Словом, Мана — существо настолько непонятное, что я даже не представляю, зачем пытаться ее понять.

— Хорошо. Спасибо.

— Хоро-шо-о? — протянула Киришима. — А что ж тебя заменял директорский сын?

Я промолчала. Ответ был очевиден настолько, что просто не стоил моих минут без боли. Вместо этого я просто сунула в рот ложку каши. «Сладкая. Ужас». Желудок судорожно одобрил мысль.

«Обязательно поешь в следующие час-два, — сказала Майя, стаскивая перчатку. — И завязывай со своими недо-завтраками. Фигуру бережешь, что ли?»

— А он, кстати, прикольный, — с надеждой вздохнула Мана.

О, да она еще здесь. Я поощрительно взглянула на нее и запихнула в рот еще одну ложку.

— Вообще, он когда зашел, я уже встала его вывести, — воодушевленно начала Киришима. — Встаю такая, а он давай мямлить. Мычал, мычал…

Я вспомнила «Вроде должен справиться», вспомнила интонации. Сначала это все, а потом — мычал?

— У него хорошее немецкое произношение, — сообщила я в пространство.

— А, так вы даже разговаривали?

Какая интересная улыбка. Аянами Рей (утро, столовая): «Да, разговаривали». Киришима Мана (вечер, учительское общежитие): «Она заигрывала с сыном директора прямо перед классом». Я промолчала. Каши оставалось еще много.

— Я-ясно! — снова протянула Мана, которую устроило даже отсутствие ответа. Меня это удивляет? Нет, это меня не удивляет.

— Ты остановилась на мычании, — напомнила я.

— А, так ну да! — спохватилась куратор. — Я ж тебе о чем и говорю. Сначала — дурак дураком, а потом разошелся ни на шутку… Слу-ушай! Аянами, а дай почитать этого самого Гете, а?

Я подняла глаза, пытаясь понять, что не так. У меня сейчас просили книгу. И вроде даже просила Мана. И я, разумеется, не сплю.

— Нет, ну он так шикарно рассказывал про эти самые семнадцать сонетов, — Киришима вздохнула. — Старый поэт, молодая любовь. В жизни ведь ужас, да? Но красиво как получилось!

Да, согласилась я. Красиво. Но книгу дам только электронную.

— Ре-ей! Размораживайся.

Действительно, что это я? Каша ждет. А Мана сейчас скажет, что если бы она не видела меня на уроках, то считала бы меня…

— Простите, можно?

Гете, семнадцать сонетов. Что же вы такое рассказали в 2-С, Икари-сан? Я подняла голову. К счастью, Икари Синдзи подошел с пустыми руками. То есть, просто поговорить.

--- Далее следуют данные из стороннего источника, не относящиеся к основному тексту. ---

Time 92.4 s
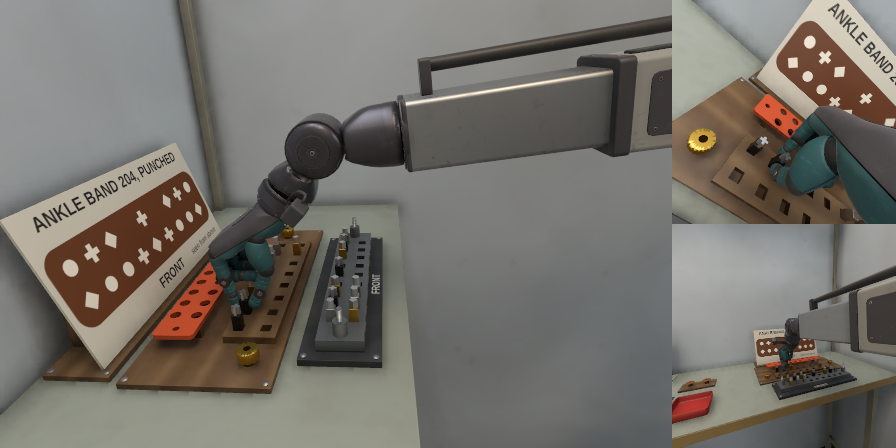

— Присаживайтесь, конечно!

Это Мана. Само воодушевление.

Я рассматривала сына директора Икари — на этот раз без жутко кривящей линзы боли. «Он похож на отца», — банальная и правильная мысль. «Он совсем другой», — мысль странная, но очень естественная. Мягче, чем у отца, скулы, почти девичий подбородок. У решительных людей таких лиц не бывает, сказал бы Джек Лондон. У нерешительных, впрочем, тоже.

Я плохо разбираюсь в людях с первого взгляда. Что значит его небритость? Общую неаккуратность? Богемность? Ему так нравится или ему просто все равно?

И, наконец, почему мне это все интересно?

К счастью, последний вопрос был легким. Ответ на него сейчас суетился внутри моего тела и назывался «кеторолак». Редкое побочное действие — изменение настроения, гиперактивность. Я становлюсь любопытна, зато не болит голова.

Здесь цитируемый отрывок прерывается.